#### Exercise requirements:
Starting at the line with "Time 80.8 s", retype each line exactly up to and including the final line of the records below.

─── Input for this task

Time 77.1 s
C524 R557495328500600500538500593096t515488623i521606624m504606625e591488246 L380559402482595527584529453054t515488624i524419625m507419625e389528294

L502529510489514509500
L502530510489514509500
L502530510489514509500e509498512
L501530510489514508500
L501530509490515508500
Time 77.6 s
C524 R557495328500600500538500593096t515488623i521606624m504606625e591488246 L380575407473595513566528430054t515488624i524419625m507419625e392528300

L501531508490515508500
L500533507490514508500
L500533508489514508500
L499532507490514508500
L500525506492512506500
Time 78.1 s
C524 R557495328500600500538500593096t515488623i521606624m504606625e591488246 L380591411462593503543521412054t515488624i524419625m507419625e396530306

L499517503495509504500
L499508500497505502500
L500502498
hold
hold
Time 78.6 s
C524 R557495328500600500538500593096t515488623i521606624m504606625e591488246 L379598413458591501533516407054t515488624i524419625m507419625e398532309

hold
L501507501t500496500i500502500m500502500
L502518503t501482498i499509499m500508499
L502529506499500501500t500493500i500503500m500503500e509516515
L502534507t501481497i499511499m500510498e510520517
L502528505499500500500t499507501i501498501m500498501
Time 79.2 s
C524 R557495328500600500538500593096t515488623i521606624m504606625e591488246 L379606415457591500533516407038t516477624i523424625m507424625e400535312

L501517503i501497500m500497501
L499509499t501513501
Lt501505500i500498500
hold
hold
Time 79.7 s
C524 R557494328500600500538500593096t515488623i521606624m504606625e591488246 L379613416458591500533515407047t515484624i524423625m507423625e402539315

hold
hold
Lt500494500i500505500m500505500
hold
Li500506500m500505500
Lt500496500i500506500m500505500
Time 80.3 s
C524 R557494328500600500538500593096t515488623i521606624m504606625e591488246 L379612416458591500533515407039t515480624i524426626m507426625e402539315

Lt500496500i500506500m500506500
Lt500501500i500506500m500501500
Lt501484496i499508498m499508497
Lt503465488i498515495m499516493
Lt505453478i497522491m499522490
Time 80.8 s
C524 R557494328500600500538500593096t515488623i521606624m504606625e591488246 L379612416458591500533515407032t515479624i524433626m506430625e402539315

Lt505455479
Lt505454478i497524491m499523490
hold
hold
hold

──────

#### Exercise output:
Time 80.8 s
C524 R557494328500600500538500593096t515488623i521606624m504606625e591488246 L379612416458591500533515407032t515479624i524433626m506430625e402539315

Lt505455479
Lt505454478i497524491m499523490
hold
hold
hold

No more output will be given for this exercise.